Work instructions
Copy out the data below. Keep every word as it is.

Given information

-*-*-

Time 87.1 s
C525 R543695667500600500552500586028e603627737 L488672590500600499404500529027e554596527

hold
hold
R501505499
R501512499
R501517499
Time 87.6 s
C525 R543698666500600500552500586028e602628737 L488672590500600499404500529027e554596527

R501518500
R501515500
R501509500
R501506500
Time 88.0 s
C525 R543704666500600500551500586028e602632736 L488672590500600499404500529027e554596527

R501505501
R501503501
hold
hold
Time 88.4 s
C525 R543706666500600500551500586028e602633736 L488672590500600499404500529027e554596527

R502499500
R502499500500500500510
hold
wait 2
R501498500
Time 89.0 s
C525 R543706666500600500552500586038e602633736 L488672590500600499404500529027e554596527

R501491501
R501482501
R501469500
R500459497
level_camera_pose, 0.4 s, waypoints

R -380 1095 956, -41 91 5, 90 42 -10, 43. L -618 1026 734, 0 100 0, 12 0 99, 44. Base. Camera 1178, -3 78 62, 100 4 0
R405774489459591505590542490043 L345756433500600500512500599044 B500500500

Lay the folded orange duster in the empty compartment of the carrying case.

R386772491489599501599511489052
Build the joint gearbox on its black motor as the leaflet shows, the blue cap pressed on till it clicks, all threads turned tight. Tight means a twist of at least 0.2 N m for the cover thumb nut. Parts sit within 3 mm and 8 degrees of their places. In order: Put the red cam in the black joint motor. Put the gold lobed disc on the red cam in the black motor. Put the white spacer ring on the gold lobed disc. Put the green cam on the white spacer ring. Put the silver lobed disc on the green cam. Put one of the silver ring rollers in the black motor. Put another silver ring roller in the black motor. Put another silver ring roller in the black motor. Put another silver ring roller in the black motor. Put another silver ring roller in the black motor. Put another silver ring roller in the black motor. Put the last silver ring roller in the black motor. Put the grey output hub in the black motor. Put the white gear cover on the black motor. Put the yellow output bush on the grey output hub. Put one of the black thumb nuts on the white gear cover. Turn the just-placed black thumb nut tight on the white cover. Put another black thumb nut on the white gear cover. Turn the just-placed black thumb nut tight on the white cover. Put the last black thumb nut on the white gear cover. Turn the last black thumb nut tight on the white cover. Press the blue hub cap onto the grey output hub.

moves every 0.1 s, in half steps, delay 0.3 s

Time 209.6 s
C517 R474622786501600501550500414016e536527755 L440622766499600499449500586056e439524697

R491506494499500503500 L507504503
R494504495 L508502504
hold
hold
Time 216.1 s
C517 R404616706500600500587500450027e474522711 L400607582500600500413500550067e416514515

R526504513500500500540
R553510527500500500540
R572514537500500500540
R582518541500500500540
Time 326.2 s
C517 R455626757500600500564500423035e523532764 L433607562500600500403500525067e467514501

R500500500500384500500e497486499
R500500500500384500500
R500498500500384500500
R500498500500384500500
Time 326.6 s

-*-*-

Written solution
Time 87.1 s
C525 R543695667500600500552500586028e603627737 L488672590500600499404500529027e554596527

hold
hold
R501505499
R501512499
R501517499
Time 87.6 s
C525 R543698666500600500552500586028e602628737 L488672590500600499404500529027e554596527

R501518500
R501515500
R501509500
R501506500
Time 88.0 s
C525 R543704666500600500551500586028e602632736 L488672590500600499404500529027e554596527

R501505501
R501503501
hold
hold
Time 88.4 s
C525 R543706666500600500551500586028e602633736 L488672590500600499404500529027e554596527

R502499500
R502499500500500500510
hold
wait 2
R501498500
Time 89.0 s
C525 R543706666500600500552500586038e602633736 L488672590500600499404500529027e554596527

R501491501
R501482501
R501469500
R500459497
level_camera_pose, 0.4 s, waypoints

R -380 1095 956, -41 91 5, 90 42 -10, 43. L -618 1026 734, 0 100 0, 12 0 99, 44. Base. Camera 1178, -3 78 62, 100 4 0
R405774489459591505590542490043 L345756433500600500512500599044 B500500500

Lay the folded orange duster in the empty compartment of the carrying case.

R386772491489599501599511489052
Build the joint gearbox on its black motor as the leaflet shows, the blue cap pressed on till it clicks, all threads turned tight. Tight means a twist of at least 0.2 N m for the cover thumb nut. Parts sit within 3 mm and 8 degrees of their places. In order: Put the red cam in the black joint motor. Put the gold lobed disc on the red cam in the black motor. Put the white spacer ring on the gold lobed disc. Put the green cam on the white spacer ring. Put the silver lobed disc on the green cam. Put one of the silver ring rollers in the black motor. Put another silver ring roller in the black motor. Put another silver ring roller in the black motor. Put another silver ring roller in the black motor. Put another silver ring roller in the black motor. Put another silver ring roller in the black motor. Put the last silver ring roller in the black motor. Put the grey output hub in the black motor. Put the white gear cover on the black motor. Put the yellow output bush on the grey output hub. Put one of the black thumb nuts on the white gear cover. Turn the just-placed black thumb nut tight on the white cover. Put another black thumb nut on the white gear cover. Turn the just-placed black thumb nut tight on the white cover. Put the last black thumb nut on the white gear cover. Turn the last black thumb nut tight on the white cover. Press the blue hub cap onto the grey output hub.

moves every 0.1 s, in half steps, delay 0.3 s

Time 209.6 s
C517 R474622786501600501550500414016e536527755 L440622766499600499449500586056e439524697

R491506494499500503500 L507504503
R494504495 L508502504
hold
hold
Time 216.1 s
C517 R404616706500600500587500450027e474522711 L400607582500600500413500550067e416514515

R526504513500500500540
R553510527500500500540
R572514537500500500540
R582518541500500500540
Time 326.2 s
C517 R455626757500600500564500423035e523532764 L433607562500600500403500525067e467514501

R500500500500384500500e497486499
R500500500500384500500
R500498500500384500500
R500498500500384500500
Time 326.6 s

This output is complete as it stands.